Dryout means the local vaporization of the liquid on a heated surface. Dryout of liquid film occurs in annular flow. Annular flow is characterized by a vapor core, liquid film on the wall, and liquid droplets entrained within the core. Shear at the liquid-vapor interface drives the flow of the liquid film along the heated surface. In general, the two-phase HTC increases as the liquid-film thickness decreases. The process has been shown to occur over many instances of dryout events, which span a finite duration and are local to a position. The CBT occurs when the fraction of time a local position is subjected to dryout becomes significant. A single dryout event, or even several dryout events, may be followed by periods of sustained contact between the liquid film and the previously dry region . Many dryout events (hundreds or thousands) occurring in sequence are the mechanism for significant reduction in heat transfer-associated dryout CBT.

== Analytical description of dryout ==

The film is made up of two fields: the base film and the disturbance waves. Using first principles by way of an energy balance on a differential element in the base film region of the wave an analytical description of the dryout heat flux can easily be obtained.

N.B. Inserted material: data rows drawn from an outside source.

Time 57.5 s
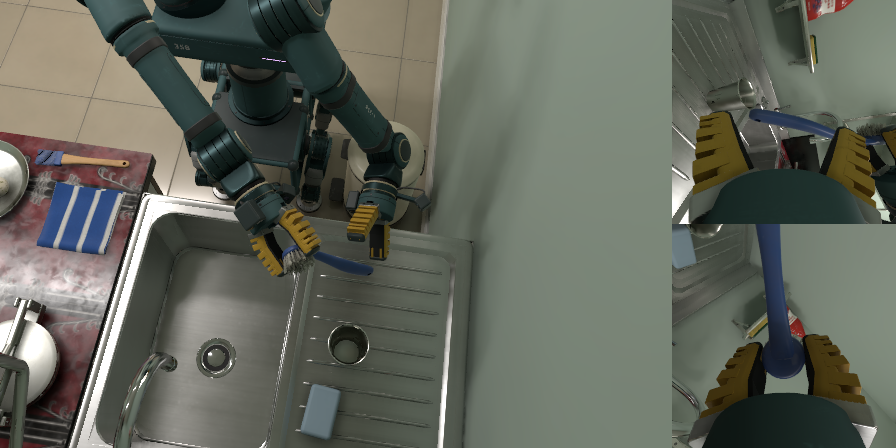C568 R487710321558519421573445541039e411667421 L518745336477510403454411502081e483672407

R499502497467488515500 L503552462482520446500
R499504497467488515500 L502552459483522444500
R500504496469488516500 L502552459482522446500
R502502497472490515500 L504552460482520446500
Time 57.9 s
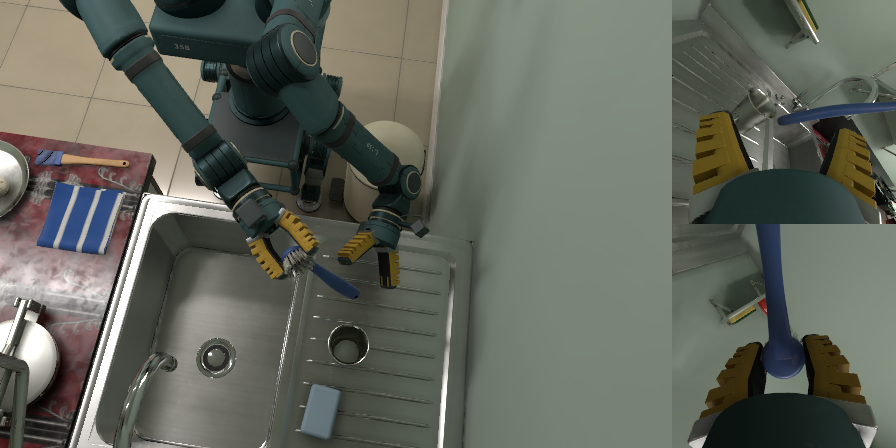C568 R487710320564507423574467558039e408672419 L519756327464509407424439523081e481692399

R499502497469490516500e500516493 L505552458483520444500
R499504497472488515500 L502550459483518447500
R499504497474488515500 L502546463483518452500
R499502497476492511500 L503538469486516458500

Assume that the heat flux needs to be such that the base film is vaporized the very instant a new arrives arrive.

Assuming all of the energy transferred from the heated surface to the saturated fluid is used for vaporization, Morse et al. show that the dryout CHF, ${q}^{}_{do}$, can be calculated as:

 ${q}^{}_{do} = \rho_l i_{fg} f_{w} \delta_{b}$

where $\rho_{l}$ is the density of the liquid phase at saturation in kg/m$^3$, $i_{fg}$ is enthalpy of vaporization in J/kg , $f_{w}$ is the disturbance wave frequency in Hz, and $\delta_{b}$ is the base-film thickness in meters.

==Correlations for DNB==

Many correlations exist that attempt to precict DNB-type critical heat flux. This is due to the lack of agreement on the physical mechanism throughout the available literature. Among the first to investigate DNB-type CHF and produce a correlation was Zuber, through a hydrodynamic stability analysis of the problem has developed an expression to approximate this point.

 $${q}^{}_{DNB} =
  i_{fg}\rho_v \left[ \frac{\sigma g\left( \rho_l - \rho_v \right)}{\rho_v^2} \right]^\frac{1}{4}(1 +\rho_v/\rho_l )$$

where $\sigma$ is surface tension and surface tenstion, and $g$ the acceleration due to gravity on the earth's surface.

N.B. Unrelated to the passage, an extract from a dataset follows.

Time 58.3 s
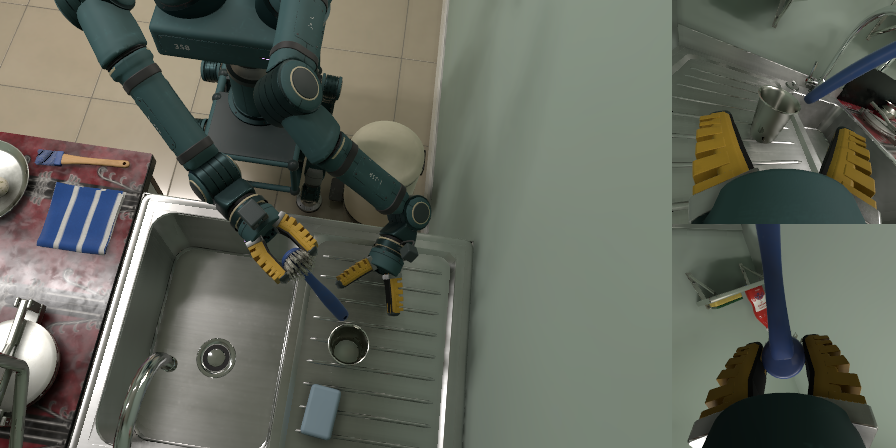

It is independent of the surface material and is weakly dependent upon the heated surface geometry described by the constant C. For large horizontal cylinders, spheres and large finite heated surfaces, the value of the Zuber constant $C = \frac{\pi}{24} \approx 0.131$. For large horizontal plates, a value of $C \approx 0.149$ is more suitable.

The critical heat flux depends strongly on pressure. At low pressures (including atmospheric pressure), the pressure dependence is mainly through the change in vapor density leading to an increase in the critical heat flux with pressure. However, as pressures approach the critical pressure, both the surface tension and the heat of vaporization converge to zero, making them the dominant sources of pressure dependency.

For water at 1 atm, the above equation calculates a critical heat flux of approximately 1000 kW/m^{2}.

=== Post-CHF ===

Post-CHF is used to denote the general heat transfer deterioration in flow boiling process, and liquid could be in the form of dispersed spray of droplets, continuous liquid core, or transition between the former two cases. Post-dryout can be specifically used to denote the heat transfer deterioration in the condition when liquid is only in the form of dispersed droplets, and denote the other cases by the term Post-DNB.